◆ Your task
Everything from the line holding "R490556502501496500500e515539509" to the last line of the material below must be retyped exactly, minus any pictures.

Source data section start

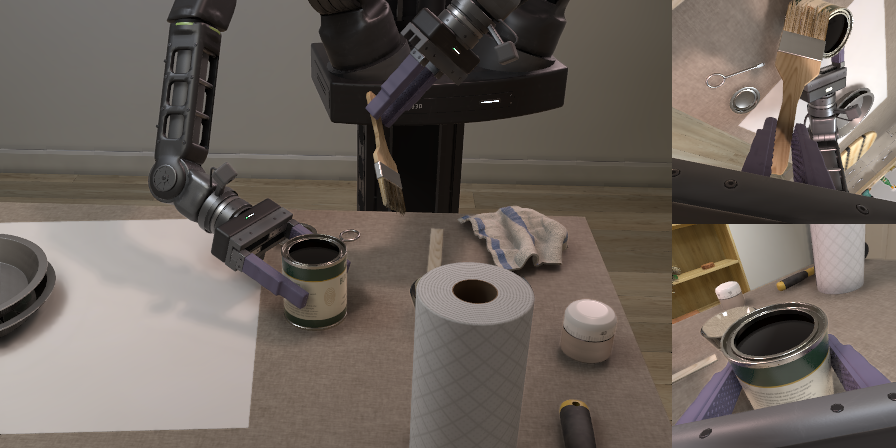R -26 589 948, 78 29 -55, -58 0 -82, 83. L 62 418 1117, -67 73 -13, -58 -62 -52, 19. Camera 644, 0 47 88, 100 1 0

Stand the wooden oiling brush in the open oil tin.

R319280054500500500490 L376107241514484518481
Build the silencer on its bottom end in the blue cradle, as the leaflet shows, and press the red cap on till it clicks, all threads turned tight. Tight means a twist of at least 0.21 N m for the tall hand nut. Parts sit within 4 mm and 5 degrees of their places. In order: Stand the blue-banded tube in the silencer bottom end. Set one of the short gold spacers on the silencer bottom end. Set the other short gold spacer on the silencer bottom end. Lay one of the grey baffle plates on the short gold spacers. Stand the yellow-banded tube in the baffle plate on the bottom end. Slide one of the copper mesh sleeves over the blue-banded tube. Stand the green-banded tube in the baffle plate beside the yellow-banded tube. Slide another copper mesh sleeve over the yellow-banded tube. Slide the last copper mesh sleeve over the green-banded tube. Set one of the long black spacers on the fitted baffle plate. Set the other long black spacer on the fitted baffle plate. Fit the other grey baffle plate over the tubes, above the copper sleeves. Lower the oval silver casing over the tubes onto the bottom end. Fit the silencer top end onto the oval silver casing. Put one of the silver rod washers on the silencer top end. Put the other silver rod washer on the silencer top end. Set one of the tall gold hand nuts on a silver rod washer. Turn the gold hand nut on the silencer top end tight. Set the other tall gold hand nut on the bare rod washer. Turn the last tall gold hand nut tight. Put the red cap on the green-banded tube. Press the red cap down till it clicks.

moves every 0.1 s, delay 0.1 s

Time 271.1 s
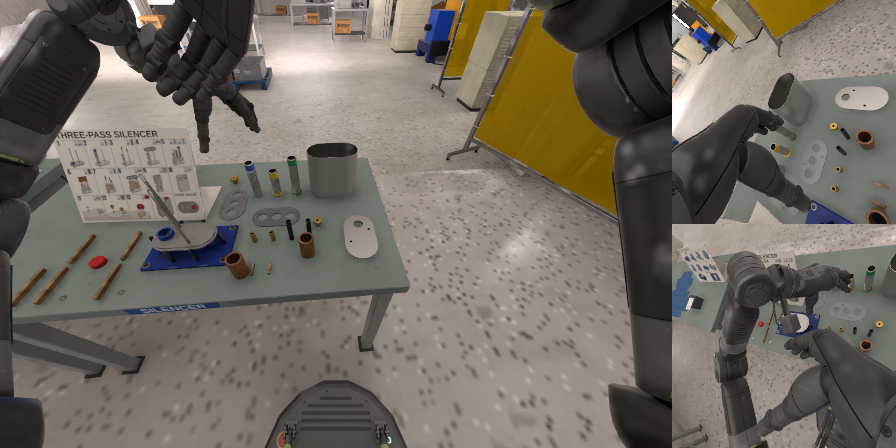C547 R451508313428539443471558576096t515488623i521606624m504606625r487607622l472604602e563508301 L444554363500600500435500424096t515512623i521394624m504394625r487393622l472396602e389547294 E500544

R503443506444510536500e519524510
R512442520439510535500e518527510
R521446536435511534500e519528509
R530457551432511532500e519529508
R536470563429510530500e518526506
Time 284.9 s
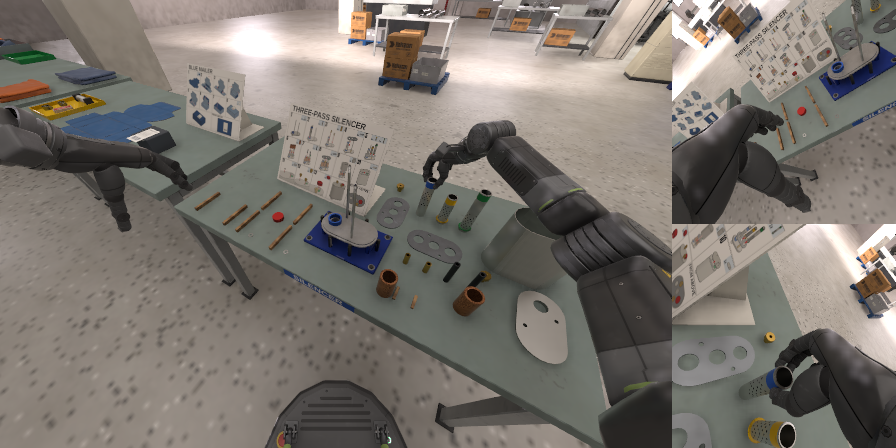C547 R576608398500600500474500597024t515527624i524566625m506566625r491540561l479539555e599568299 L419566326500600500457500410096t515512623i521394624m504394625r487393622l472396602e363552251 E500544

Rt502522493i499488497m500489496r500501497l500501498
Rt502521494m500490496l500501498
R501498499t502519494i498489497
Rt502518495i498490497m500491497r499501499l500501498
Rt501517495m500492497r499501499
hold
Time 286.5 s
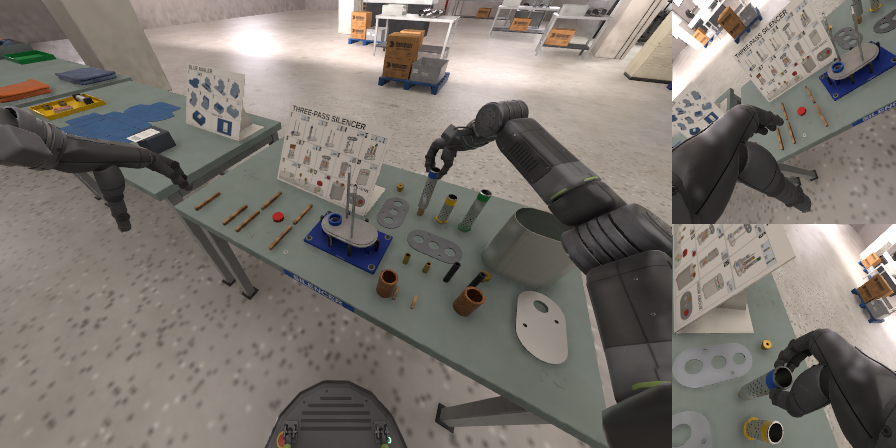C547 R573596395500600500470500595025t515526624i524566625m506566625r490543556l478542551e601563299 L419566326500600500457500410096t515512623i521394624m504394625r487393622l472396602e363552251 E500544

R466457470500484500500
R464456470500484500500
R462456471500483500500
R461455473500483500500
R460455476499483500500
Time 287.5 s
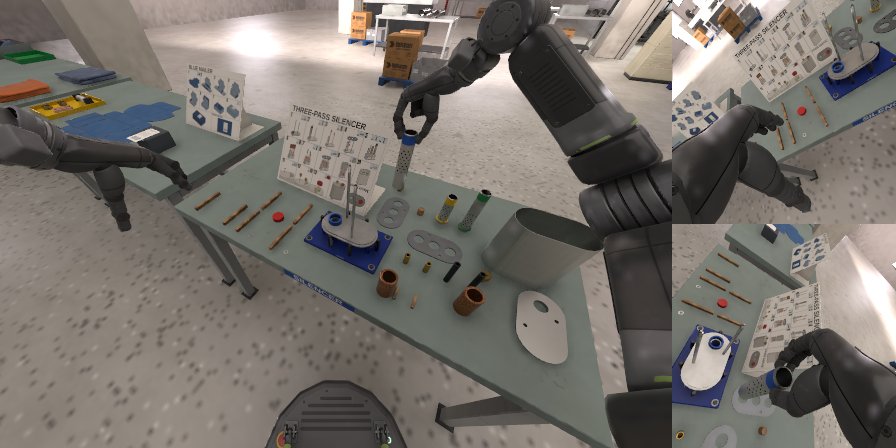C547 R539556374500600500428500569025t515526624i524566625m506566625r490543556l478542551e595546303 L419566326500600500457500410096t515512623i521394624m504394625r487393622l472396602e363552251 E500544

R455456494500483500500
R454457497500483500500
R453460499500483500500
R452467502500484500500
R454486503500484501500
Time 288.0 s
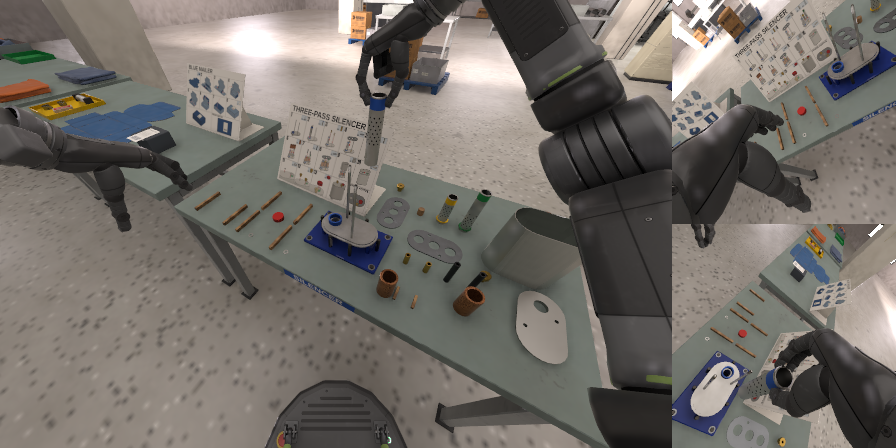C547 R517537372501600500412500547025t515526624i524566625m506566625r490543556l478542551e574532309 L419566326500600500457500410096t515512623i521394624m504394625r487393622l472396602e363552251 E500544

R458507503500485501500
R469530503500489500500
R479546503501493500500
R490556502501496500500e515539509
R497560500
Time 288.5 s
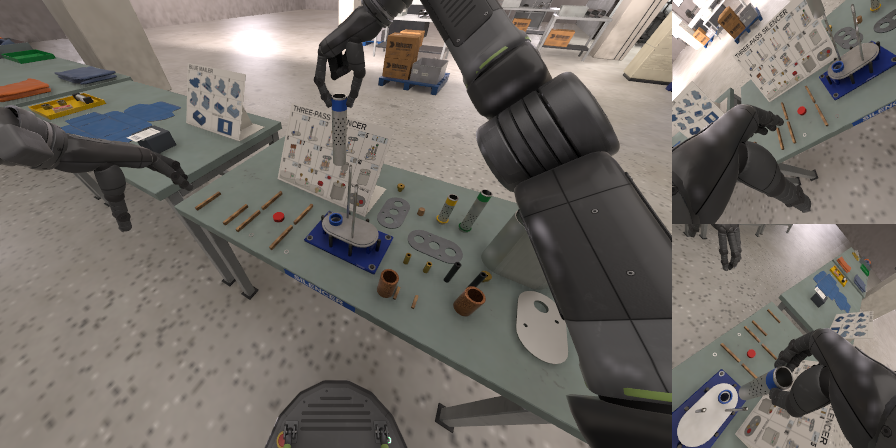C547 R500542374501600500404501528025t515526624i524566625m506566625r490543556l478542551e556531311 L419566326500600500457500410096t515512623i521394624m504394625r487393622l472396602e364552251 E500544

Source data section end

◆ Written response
R490556502501496500500e515539509
R497560500
Time 288.5 s
C547 R500542374501600500404501528025t515526624i524566625m506566625r490543556l478542551e556531311 L419566326500600500457500410096t515512623i521394624m504394625r487393622l472396602e364552251 E500544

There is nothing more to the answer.